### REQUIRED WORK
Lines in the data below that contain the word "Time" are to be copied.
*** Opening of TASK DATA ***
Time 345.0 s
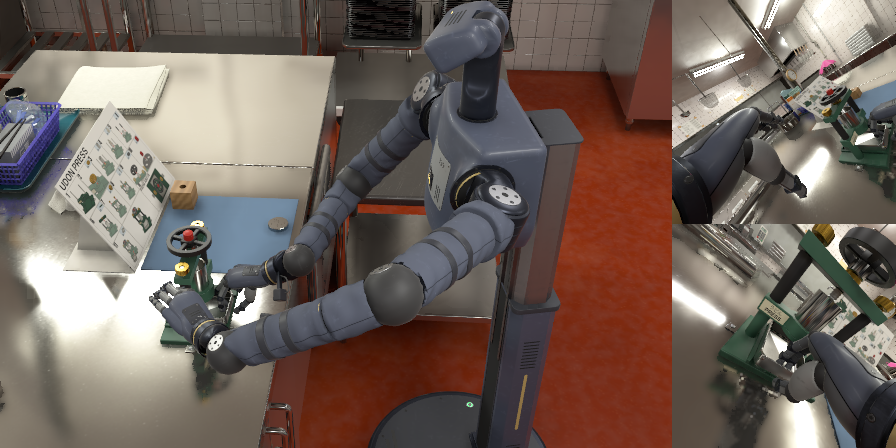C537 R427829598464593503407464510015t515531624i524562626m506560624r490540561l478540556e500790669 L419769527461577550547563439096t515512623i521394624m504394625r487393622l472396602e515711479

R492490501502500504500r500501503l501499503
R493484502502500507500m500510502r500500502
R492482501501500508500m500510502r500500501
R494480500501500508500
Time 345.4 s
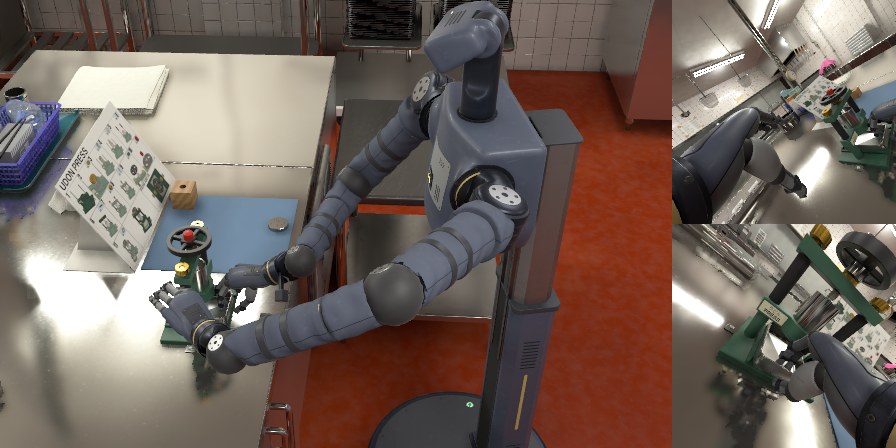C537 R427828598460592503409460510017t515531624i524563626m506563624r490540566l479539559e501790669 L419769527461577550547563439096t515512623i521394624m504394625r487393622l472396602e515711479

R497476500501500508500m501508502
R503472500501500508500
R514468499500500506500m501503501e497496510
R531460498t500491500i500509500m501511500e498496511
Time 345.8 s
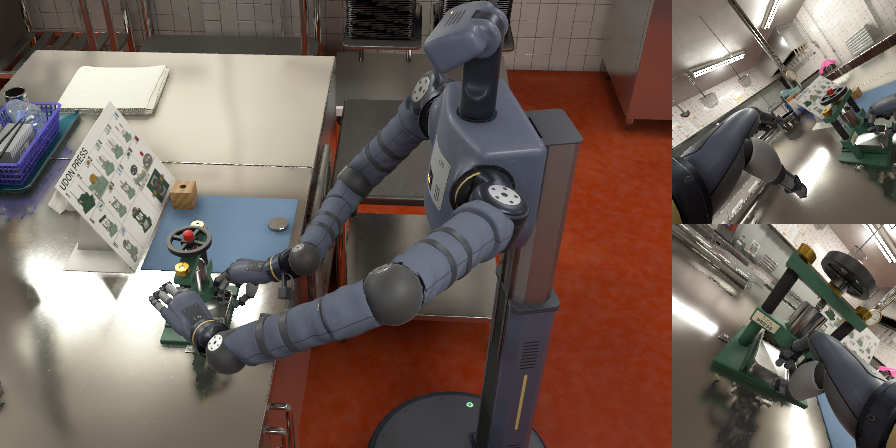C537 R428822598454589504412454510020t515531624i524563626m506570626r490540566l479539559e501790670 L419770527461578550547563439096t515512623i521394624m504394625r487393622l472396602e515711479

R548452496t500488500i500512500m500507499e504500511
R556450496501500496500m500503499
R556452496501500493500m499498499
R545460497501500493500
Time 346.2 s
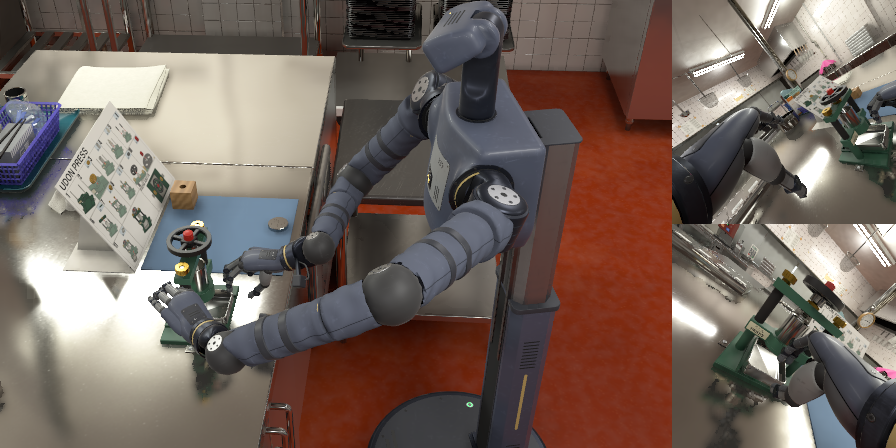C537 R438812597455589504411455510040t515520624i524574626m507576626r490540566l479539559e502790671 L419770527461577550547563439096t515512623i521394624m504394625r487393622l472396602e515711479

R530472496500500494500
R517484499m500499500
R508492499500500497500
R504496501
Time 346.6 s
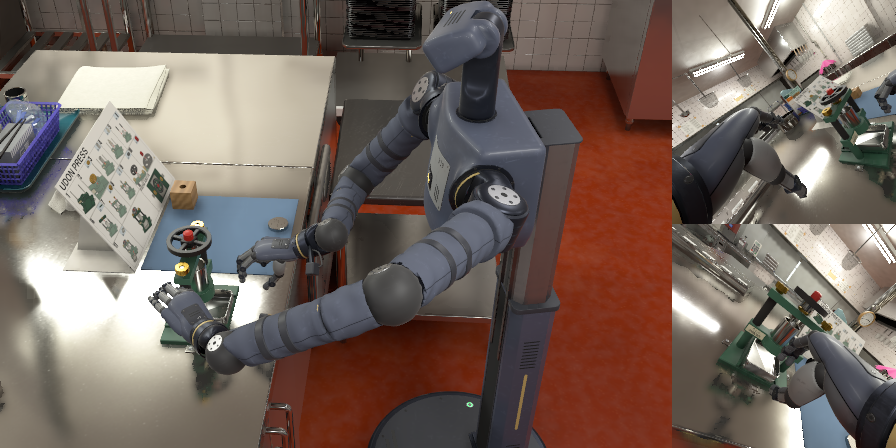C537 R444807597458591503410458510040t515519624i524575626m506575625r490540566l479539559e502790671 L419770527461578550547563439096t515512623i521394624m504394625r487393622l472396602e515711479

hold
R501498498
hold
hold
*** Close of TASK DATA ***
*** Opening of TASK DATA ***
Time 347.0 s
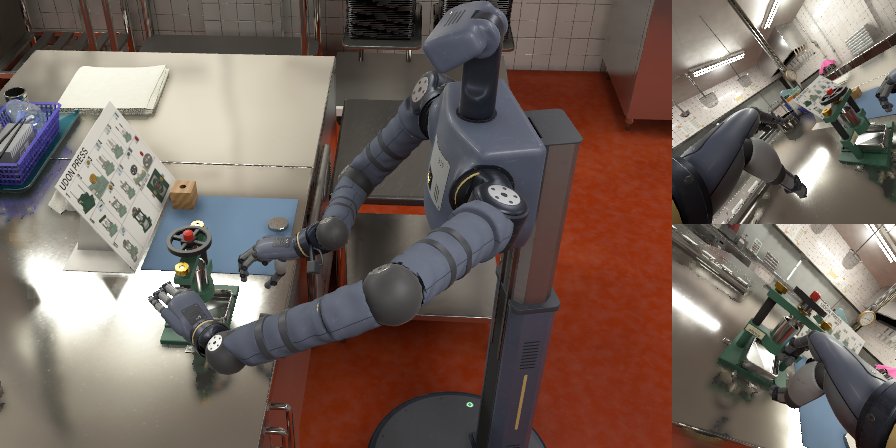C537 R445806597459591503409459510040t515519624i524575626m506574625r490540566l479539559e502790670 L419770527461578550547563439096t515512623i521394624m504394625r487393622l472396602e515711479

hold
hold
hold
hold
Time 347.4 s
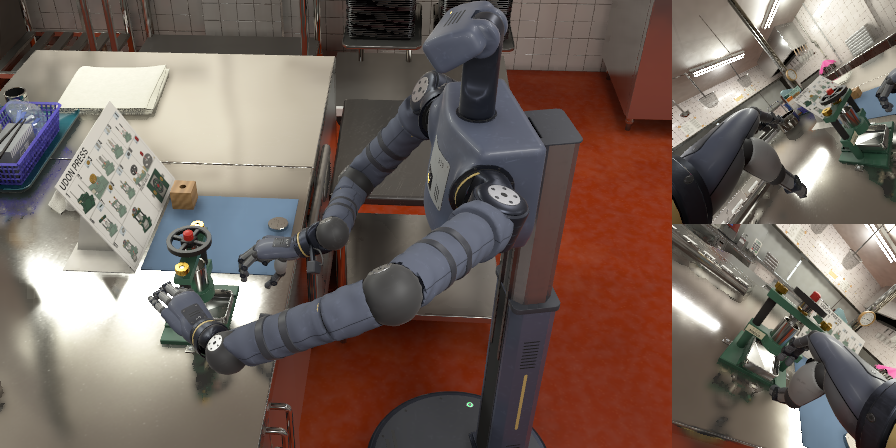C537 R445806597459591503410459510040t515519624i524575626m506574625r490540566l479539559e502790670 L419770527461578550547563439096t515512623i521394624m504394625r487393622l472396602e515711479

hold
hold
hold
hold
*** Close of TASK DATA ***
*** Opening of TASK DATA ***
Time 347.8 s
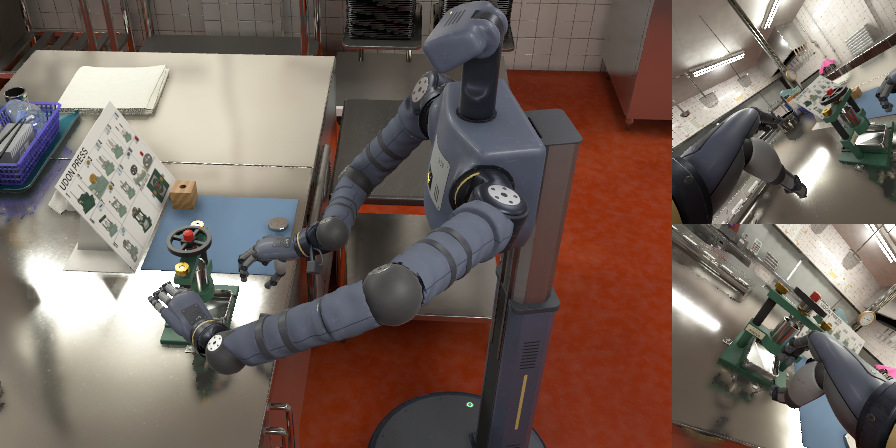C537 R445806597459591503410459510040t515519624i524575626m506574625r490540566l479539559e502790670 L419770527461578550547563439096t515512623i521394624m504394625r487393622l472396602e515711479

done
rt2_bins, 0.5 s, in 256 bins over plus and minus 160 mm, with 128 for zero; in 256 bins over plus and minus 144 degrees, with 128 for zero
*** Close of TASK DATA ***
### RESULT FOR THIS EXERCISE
Time 345.0 s
Time 345.4 s
Time 345.8 s
Time 346.2 s
Time 346.6 s
Time 347.0 s
Time 347.4 s
Time 347.8 s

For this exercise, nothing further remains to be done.